И ведь их отцы, они тоже, то ли были так затурканы пропагандой, то ли запуганы еще с тех коллективизационных тридцатых годов, что не смели даже помыслить, не говоря уж о том, чтобы выразить устно, даже в пьяном разговоре несогласие с той самой линии, что проводили Партия и Правительство. Ратников вспоминал отца, разговоры с ним, вспомнил своих односельчан, ровесников и старшего поколения…
Восемь лет назад Ратников ездил хоронить отца. Стояла поздняя осень, дороги разлезлись и гроб везли на кладбище, находящееся за пять километров от Медвежья, в селе, где когда-то находилась церковь, помещичий дом с садом. Сейчас не было ни первого, ни второго, ни третьего, а на фундаменте церкви поставили бревенчатый сельсовет. В последний путь медведковского механизатора, так и не успевшего оформить свою заслуженную пенсию, везли по старинке на телеге запряженной лошадью, машины не могли проехать, вязли по самые мосты. Прожил отец 62 года. Здоровый, крепкий, в меру пьющий мужик, избежавший тяжелых ранений на войне… Впрочем, считалось, что он прожил весьма немало, большинство его ровесников уходили из жизни еще раньше.

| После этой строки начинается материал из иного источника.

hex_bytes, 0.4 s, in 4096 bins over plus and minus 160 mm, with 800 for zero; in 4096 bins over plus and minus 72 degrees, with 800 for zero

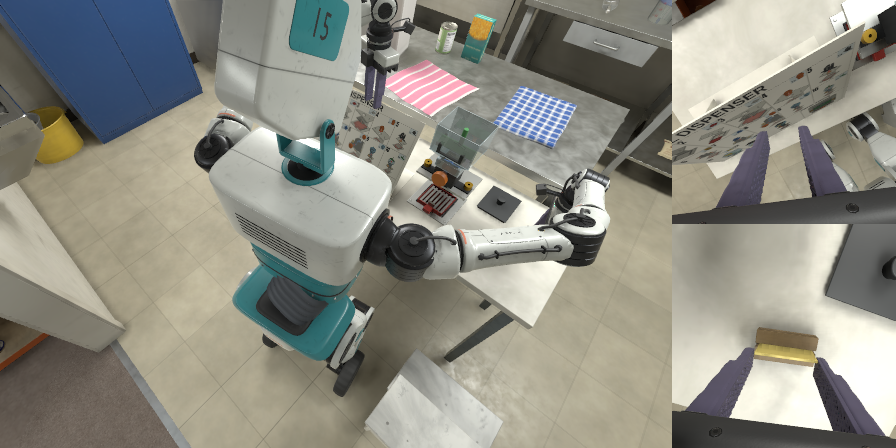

Ратников еще в детстве услышал выражение: «Работать как негр на плантациях». Так говорили о тяжелой, дармовой работе. Уже с дистанции прожитых лет обозревая годы своего детства, он все чаще приходил к выводу – отец и прочие колхозники работали так же, почти задаром и не менее тяжело, чем те самые негры, о которых иногда певали жалостные песни по центральному радио. Эти люди в треухах, керзачах и ватниках, не зная выходных, праздников и отпусков, обеспечивали в 50-е – 60-е годы дешевый и относительно разнообразный ассортимент продуктов в больших городах. О тех годах, сейчас, в полуголодные восьмидесятые, с умилением вспоминали многие пожилые столичные жители: «И какой колбасы в магазинах только не было, хочешь бери «докторскую», хочешь «отдельную», хочешь «чайную». А если денег много так и подороже можно, «любительскую». Конфеты каких хочешь, а пастила, а зефир… И куда оно все подевалось?!»
Тем не менее, свое личное, было роднее и ближе колхозного даже для них, замордованных всесильным начальством и переданным от старшего поколения, хранимым в памяти с детских лет страхом перед раскулачиванием и насильственной высылкой на Север, на край земли. Ратников хорошо помнил, как в еще не электрифицированную деревню протянули радиотрансляционную линию из центральной усадьбы колхоза. В избах поставили динамики и каждый день поздно вечером, когда едва волочившие от усталости ноги люди собирались ко сну, московские радиопередачи прерывались и глухой, прокуренный голос колхозного бухгалтера, по совместительству выполнявшего обязанности колхозного радиоглашатая… Тот голос врывался в освещаемые керосиновыми лампами и кое у кого сохранившимися лампадками под образами жилища: «Говорит радиоузел колхоза, товарищи колхозники…». И пошло поехало, что кому делать, куда ехать, пахать, сеять, косить, теребить лен… Люди же ждали только одного сообщения по этому радио, оно звучало раз в год, в разгар лета. Тогда глухой голос великодушно разрешал три дня подряд всем колхозникам не выходить на государственную барщину, а косить сено на свою скотину. Случалось это «великодушие» где-то на стыке июля и августа, когда колхоз уже в основном запасся сеном на зиму (сколько не запасали, все одно до следующей весны не хватало – чем больше закладывали, тем больше гнило), а рожь, ячмень, пшеница и лен еще не созрели. Преподносились эти три дня, не знающим продыха людям как великое благодеяние и неукоснительная забота о нуждах рядовых колхозников. Если бы не эти три дня (и три ночи), вся домашняя скотина неминуемо передохла, а она была главной кормилицей, ибо все продукты, производимые колхозом, подчистую забирались в счет выполнения спущенного сверху плана. Жаловаться? Кому? Как тут нацменам не позавидовать, им хоть русских во всем обвинить можно, и за колхозы и за бедность, жизнь собачью. А тут кого? Сами эту власть над собой поставили и вроде бы она даже рабоче-крестьянской зовется.